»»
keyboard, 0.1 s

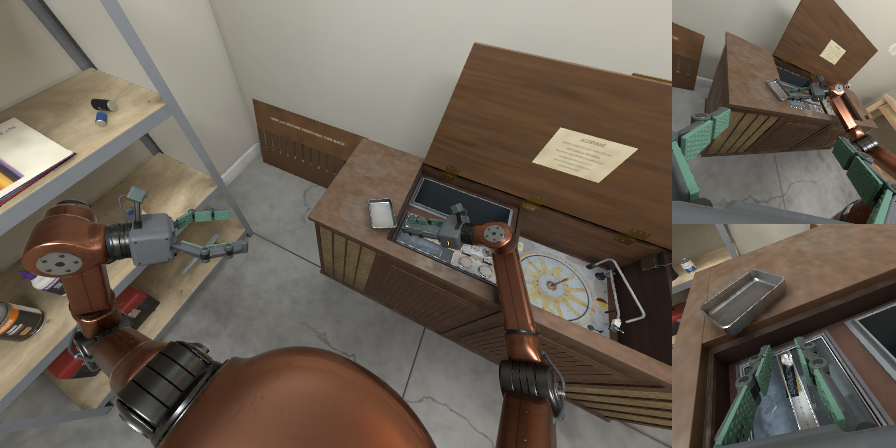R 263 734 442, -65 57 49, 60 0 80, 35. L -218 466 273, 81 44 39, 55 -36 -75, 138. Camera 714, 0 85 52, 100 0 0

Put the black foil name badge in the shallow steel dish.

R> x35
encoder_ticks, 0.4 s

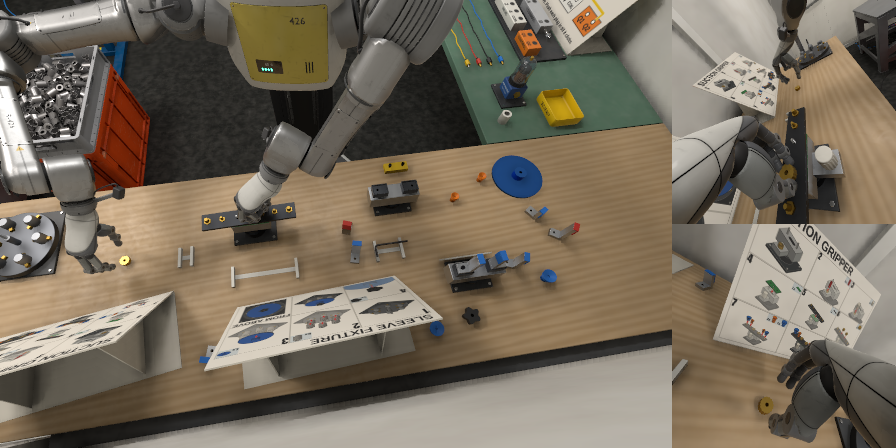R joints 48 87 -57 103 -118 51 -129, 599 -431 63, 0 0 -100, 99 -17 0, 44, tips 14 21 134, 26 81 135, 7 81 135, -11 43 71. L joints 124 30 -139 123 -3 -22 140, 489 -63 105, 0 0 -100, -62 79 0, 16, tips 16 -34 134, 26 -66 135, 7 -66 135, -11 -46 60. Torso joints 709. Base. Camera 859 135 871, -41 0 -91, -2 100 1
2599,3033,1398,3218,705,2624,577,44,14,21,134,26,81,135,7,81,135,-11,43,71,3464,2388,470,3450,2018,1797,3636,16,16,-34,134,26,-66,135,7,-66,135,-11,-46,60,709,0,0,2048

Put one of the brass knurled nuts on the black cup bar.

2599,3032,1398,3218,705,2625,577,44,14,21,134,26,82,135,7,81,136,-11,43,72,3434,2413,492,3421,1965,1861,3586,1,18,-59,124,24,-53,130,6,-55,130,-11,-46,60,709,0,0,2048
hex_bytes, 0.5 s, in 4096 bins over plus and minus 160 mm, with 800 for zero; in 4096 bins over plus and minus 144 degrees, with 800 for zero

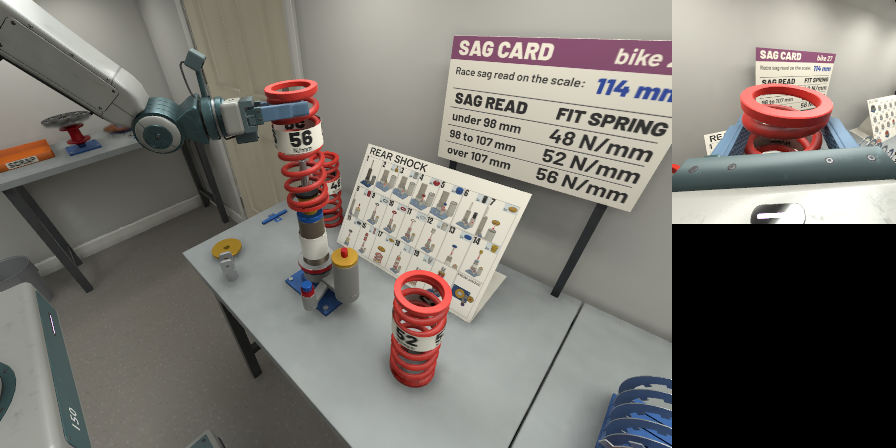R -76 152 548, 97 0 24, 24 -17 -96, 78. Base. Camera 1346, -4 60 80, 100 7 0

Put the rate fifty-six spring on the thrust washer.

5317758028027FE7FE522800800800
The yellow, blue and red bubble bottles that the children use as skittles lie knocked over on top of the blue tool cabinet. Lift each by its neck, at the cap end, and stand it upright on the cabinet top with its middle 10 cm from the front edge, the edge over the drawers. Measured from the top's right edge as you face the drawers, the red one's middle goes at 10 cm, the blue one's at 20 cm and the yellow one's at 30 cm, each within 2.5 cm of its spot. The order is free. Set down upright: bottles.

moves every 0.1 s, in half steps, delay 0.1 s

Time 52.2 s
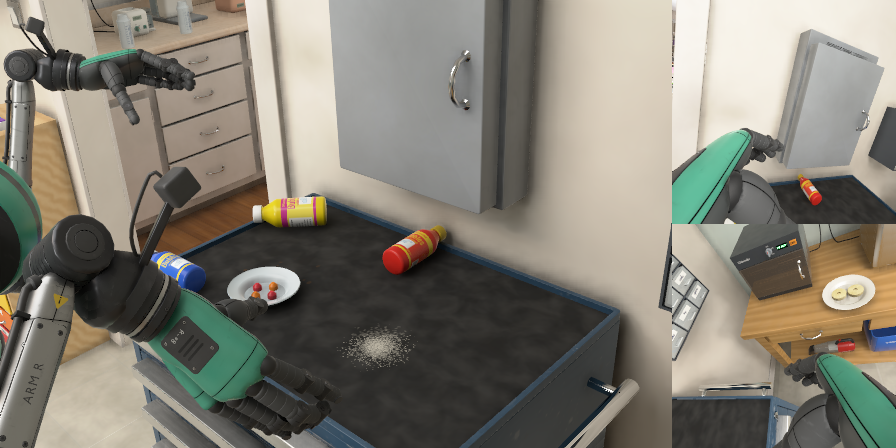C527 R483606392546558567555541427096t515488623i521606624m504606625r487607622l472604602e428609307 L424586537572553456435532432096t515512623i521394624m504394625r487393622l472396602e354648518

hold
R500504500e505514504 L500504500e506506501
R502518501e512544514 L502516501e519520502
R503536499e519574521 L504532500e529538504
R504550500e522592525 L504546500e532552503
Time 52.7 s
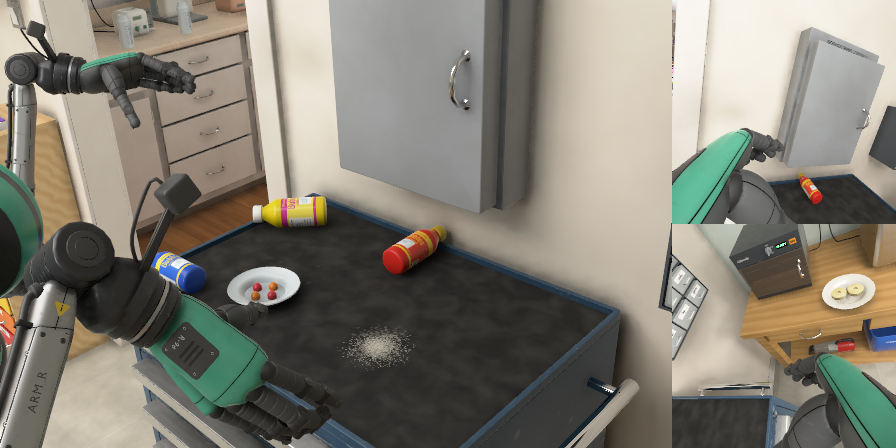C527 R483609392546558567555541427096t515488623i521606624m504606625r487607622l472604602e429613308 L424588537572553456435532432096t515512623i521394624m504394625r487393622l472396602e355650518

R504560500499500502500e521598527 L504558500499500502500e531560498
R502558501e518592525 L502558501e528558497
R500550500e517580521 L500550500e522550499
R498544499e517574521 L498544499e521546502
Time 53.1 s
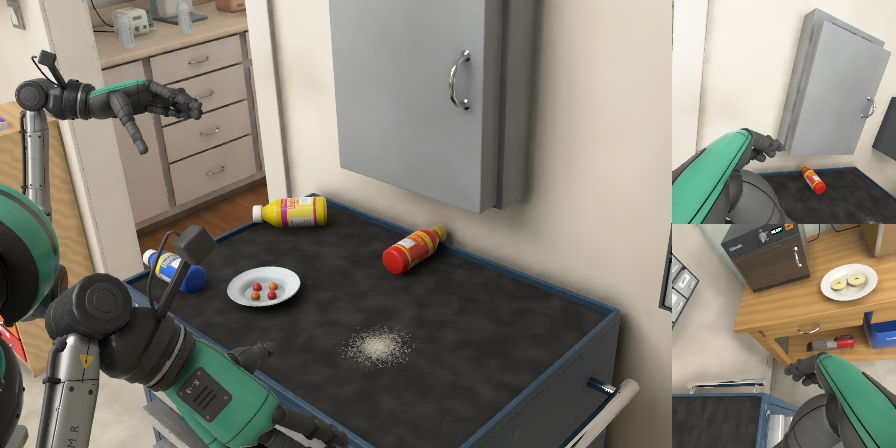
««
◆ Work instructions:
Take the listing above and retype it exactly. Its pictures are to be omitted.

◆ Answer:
keyboard, 0.1 s

R 263 734 442, -65 57 49, 60 0 80, 35. L -218 466 273, 81 44 39, 55 -36 -75, 138. Camera 714, 0 85 52, 100 0 0

Put the black foil name badge in the shallow steel dish.

R> x35
encoder_ticks, 0.4 s

R joints 48 87 -57 103 -118 51 -129, 599 -431 63, 0 0 -100, 99 -17 0, 44, tips 14 21 134, 26 81 135, 7 81 135, -11 43 71. L joints 124 30 -139 123 -3 -22 140, 489 -63 105, 0 0 -100, -62 79 0, 16, tips 16 -34 134, 26 -66 135, 7 -66 135, -11 -46 60. Torso joints 709. Base. Camera 859 135 871, -41 0 -91, -2 100 1
2599,3033,1398,3218,705,2624,577,44,14,21,134,26,81,135,7,81,135,-11,43,71,3464,2388,470,3450,2018,1797,3636,16,16,-34,134,26,-66,135,7,-66,135,-11,-46,60,709,0,0,2048

Put one of the brass knurled nuts on the black cup bar.

2599,3032,1398,3218,705,2625,577,44,14,21,134,26,82,135,7,81,136,-11,43,72,3434,2413,492,3421,1965,1861,3586,1,18,-59,124,24,-53,130,6,-55,130,-11,-46,60,709,0,0,2048
hex_bytes, 0.5 s, in 4096 bins over plus and minus 160 mm, with 800 for zero; in 4096 bins over plus and minus 144 degrees, with 800 for zero

R -76 152 548, 97 0 24, 24 -17 -96, 78. Base. Camera 1346, -4 60 80, 100 7 0

Put the rate fifty-six spring on the thrust washer.

5317758028027FE7FE522800800800
The yellow, blue and red bubble bottles that the children use as skittles lie knocked over on top of the blue tool cabinet. Lift each by its neck, at the cap end, and stand it upright on the cabinet top with its middle 10 cm from the front edge, the edge over the drawers. Measured from the top's right edge as you face the drawers, the red one's middle goes at 10 cm, the blue one's at 20 cm and the yellow one's at 30 cm, each within 2.5 cm of its spot. The order is free. Set down upright: bottles.

moves every 0.1 s, in half steps, delay 0.1 s

Time 52.2 s
C527 R483606392546558567555541427096t515488623i521606624m504606625r487607622l472604602e428609307 L424586537572553456435532432096t515512623i521394624m504394625r487393622l472396602e354648518

hold
R500504500e505514504 L500504500e506506501
R502518501e512544514 L502516501e519520502
R503536499e519574521 L504532500e529538504
R504550500e522592525 L504546500e532552503
Time 52.7 s
C527 R483609392546558567555541427096t515488623i521606624m504606625r487607622l472604602e429613308 L424588537572553456435532432096t515512623i521394624m504394625r487393622l472396602e355650518

R504560500499500502500e521598527 L504558500499500502500e531560498
R502558501e518592525 L502558501e528558497
R500550500e517580521 L500550500e522550499
R498544499e517574521 L498544499e521546502
Time 53.1 s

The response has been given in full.